David Silver, Sutton’s own former student, left Google DeepMind earlier this year to found Ineffable Intelligence in London, a company reportedly seeking a billion dollars in seed funding to pursue what Silver calls agentic systems that learn through world models rather than through scaling language models further. Silver had been one of DeepMind’s earliest employees and had led the AlphaGo, AlphaZero, and MuZero projects before deciding, as Sutton put it in the same tweet announcing Oak Lab, that LLMs alone weren’t going to get the field where it needed to go.

Yann LeCun took a similar path out of Meta, where he had spent over a decade building the FAIR research lab, to launch AMI Labs, which raised just over a billion dollars at a $4.5 billion valuation to work on what LeCun calls world models, systems trained on video and physical interaction rather than text, aimed at giving AI a working understanding of cause and effect. LeCun has been publicly dismissive of the idea that scaling LLMs further will produce human-level intelligence, telling reporters the notion was “complete nonsense.”

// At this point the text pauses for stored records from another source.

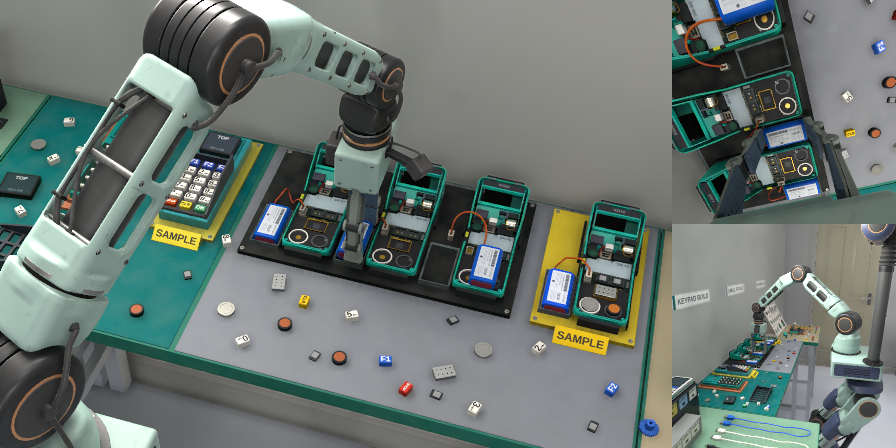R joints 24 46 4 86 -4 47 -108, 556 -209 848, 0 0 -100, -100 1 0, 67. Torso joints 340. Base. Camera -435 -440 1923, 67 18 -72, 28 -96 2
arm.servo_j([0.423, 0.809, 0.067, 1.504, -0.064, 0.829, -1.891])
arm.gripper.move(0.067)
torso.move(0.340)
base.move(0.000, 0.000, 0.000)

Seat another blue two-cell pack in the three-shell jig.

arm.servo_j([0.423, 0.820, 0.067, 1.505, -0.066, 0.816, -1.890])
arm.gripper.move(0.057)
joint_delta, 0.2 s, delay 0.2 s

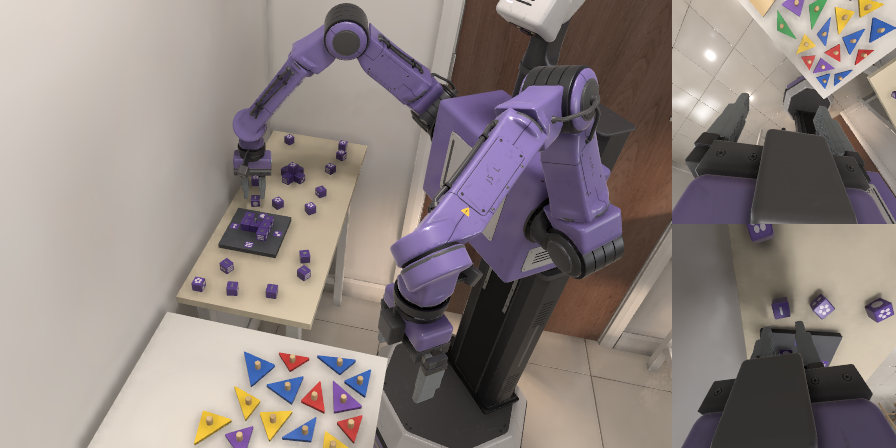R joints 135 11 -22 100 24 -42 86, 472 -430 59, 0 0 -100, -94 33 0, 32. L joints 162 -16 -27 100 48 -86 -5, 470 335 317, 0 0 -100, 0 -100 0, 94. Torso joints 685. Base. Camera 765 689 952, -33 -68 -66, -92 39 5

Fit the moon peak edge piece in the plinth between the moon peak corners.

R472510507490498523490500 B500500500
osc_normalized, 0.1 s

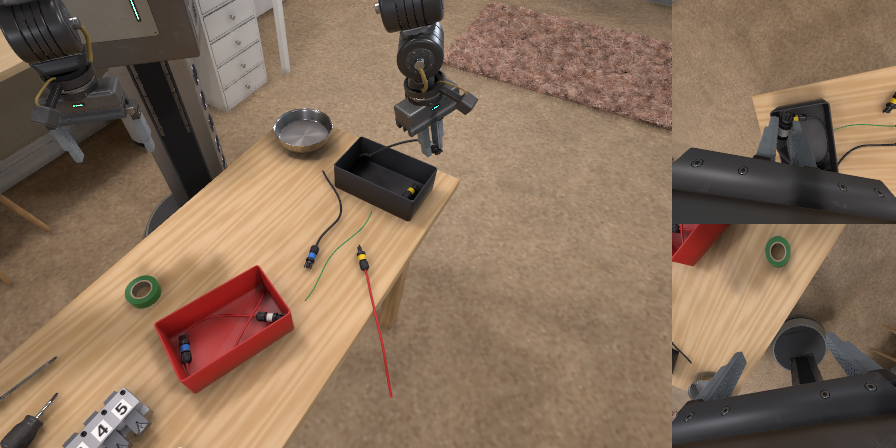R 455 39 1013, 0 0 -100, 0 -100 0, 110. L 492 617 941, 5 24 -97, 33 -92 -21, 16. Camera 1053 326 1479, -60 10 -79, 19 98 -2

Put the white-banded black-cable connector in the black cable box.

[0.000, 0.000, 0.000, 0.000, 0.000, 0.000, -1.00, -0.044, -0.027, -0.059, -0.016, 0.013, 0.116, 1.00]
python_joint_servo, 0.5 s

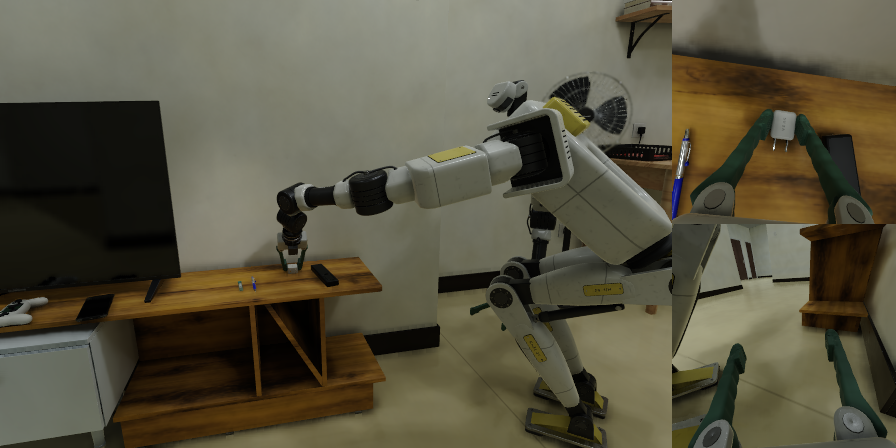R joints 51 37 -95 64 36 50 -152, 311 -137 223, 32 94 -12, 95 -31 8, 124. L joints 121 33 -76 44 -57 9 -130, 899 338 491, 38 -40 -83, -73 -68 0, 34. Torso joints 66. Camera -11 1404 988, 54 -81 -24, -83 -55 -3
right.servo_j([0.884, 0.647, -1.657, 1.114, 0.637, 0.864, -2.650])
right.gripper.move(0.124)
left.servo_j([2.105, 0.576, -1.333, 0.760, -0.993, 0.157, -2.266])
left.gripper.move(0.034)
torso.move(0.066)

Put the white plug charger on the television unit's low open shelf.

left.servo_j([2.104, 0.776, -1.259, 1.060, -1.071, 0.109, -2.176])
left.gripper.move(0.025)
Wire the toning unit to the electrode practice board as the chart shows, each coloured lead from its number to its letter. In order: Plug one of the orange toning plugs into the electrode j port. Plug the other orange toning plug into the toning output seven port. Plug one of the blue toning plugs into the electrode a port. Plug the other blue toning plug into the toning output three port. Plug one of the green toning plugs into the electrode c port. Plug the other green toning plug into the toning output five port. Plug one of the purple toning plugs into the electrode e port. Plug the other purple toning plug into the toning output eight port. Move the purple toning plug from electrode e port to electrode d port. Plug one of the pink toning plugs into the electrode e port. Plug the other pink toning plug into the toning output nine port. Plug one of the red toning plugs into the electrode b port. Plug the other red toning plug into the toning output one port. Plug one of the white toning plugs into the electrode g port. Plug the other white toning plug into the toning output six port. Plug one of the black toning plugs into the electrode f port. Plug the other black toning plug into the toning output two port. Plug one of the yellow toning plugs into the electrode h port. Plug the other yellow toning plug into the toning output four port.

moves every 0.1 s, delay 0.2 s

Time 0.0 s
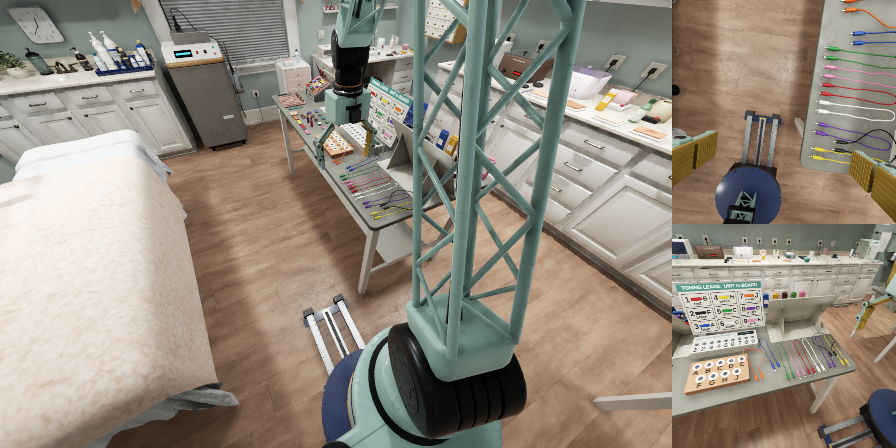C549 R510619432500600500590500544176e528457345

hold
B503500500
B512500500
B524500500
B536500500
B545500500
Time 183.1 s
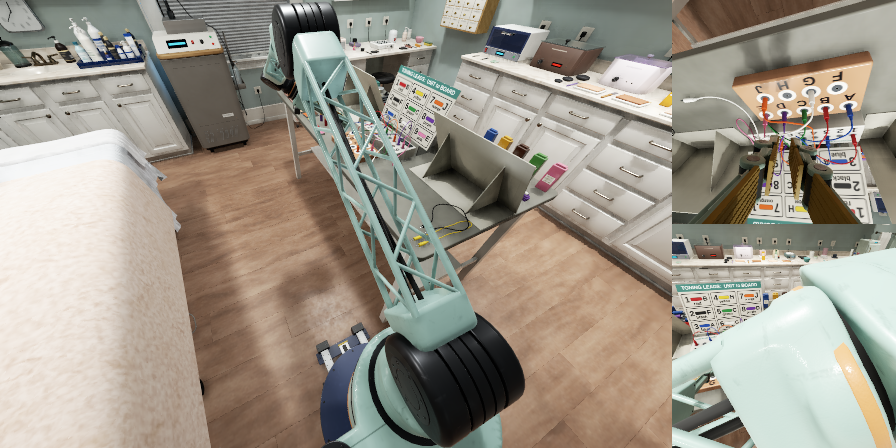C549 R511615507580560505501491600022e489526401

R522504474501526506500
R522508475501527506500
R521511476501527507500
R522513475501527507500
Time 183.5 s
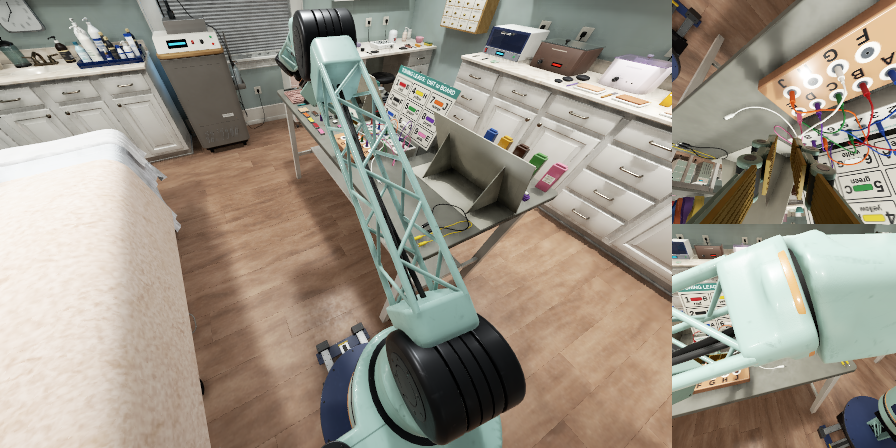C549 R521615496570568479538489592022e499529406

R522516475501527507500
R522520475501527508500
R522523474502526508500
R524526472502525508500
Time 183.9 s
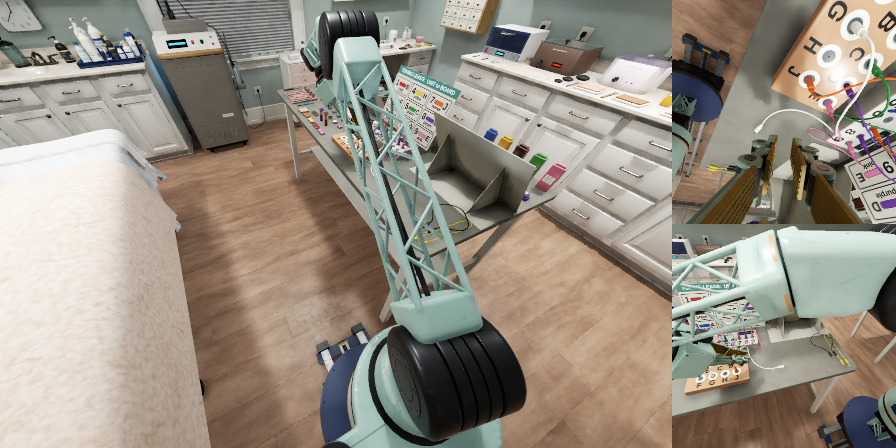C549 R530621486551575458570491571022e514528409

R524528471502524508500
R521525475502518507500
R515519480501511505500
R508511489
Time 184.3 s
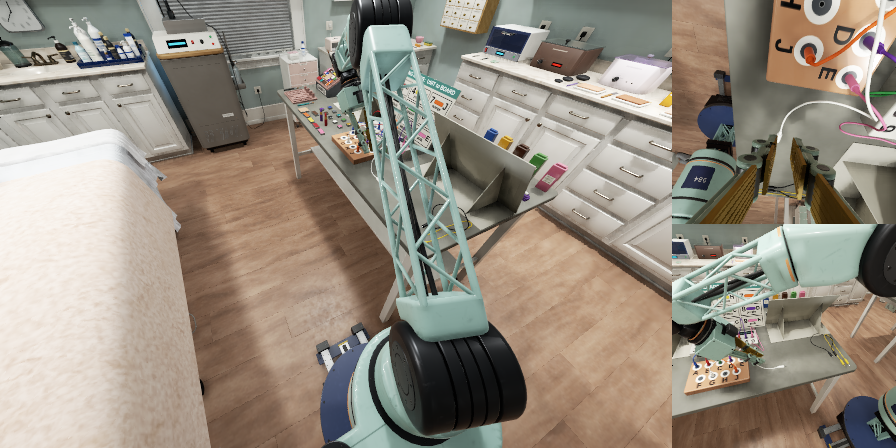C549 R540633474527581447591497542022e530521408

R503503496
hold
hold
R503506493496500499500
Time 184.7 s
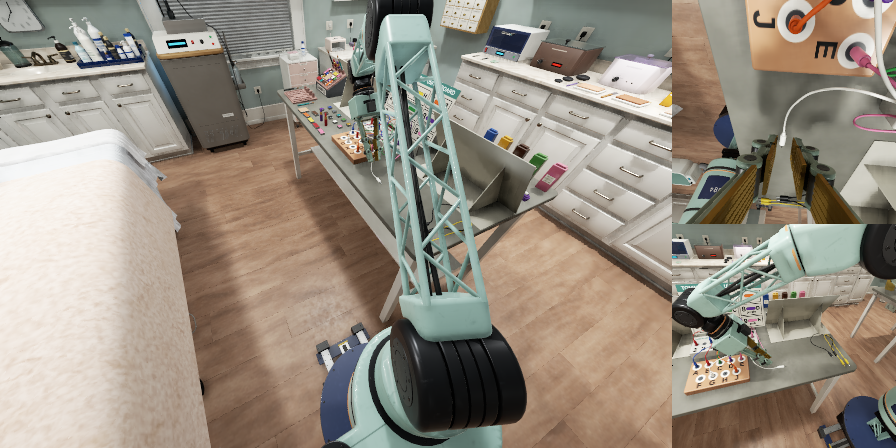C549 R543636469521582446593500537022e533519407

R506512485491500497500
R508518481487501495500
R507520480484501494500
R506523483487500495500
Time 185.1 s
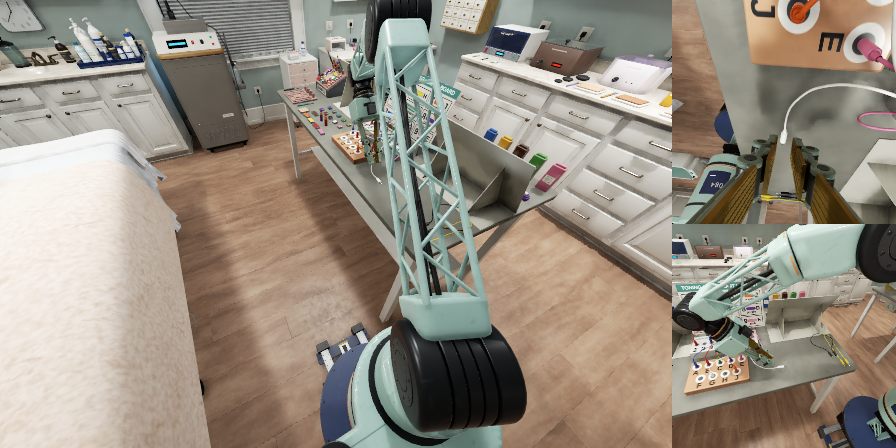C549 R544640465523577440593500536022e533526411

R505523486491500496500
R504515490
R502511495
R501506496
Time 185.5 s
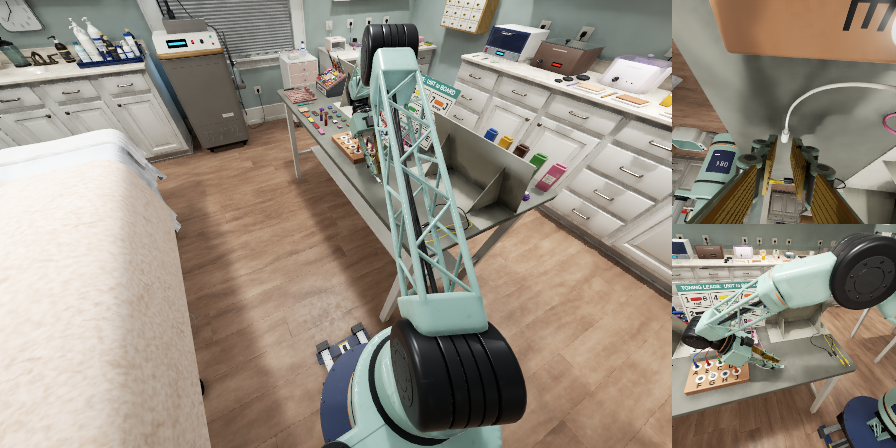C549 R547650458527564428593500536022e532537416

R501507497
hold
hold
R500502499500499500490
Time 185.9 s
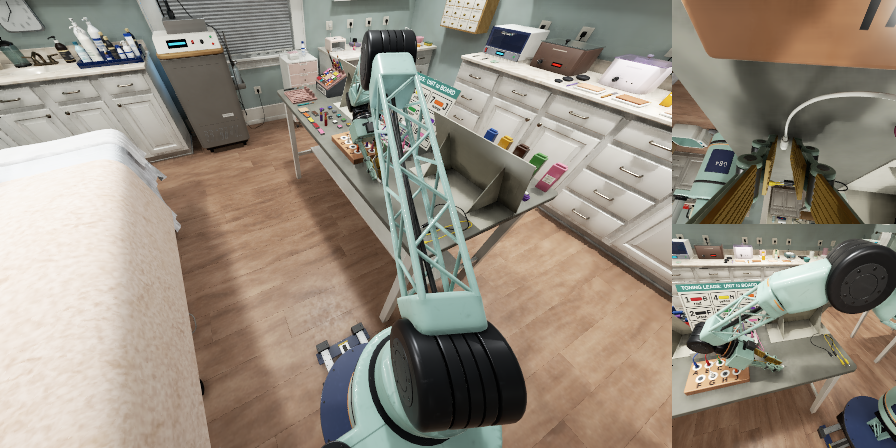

The list extends further. Ilya Sutskever left OpenAI to found Safe Superintelligence. Mira Murati left to start Thinking Machines Lab. Fei-Fei Li has raised roughly a billion dollars for her own world-model venture. Each of these departures has its own specifics, but the shared thread is a group of senior researchers deciding that the fastest way to test an idea they believe in is to leave and build it themselves, backed by investors willing to write large checks on reputation and thesis alone, well before there’s a product.

Whether Oak Lab ends up being remembered as the next serious attempt at a post-LLM paradigm or as one of several parallel bets that don’t pan out is not something anyone, including Sutton, can currently answer. What is clear is that some of the most credentialed names in AI research no longer think the industry’s dominant approach is the only one worth pursuing, and they’re increasingly willing to bet their own careers, and other people’s money, on that conviction.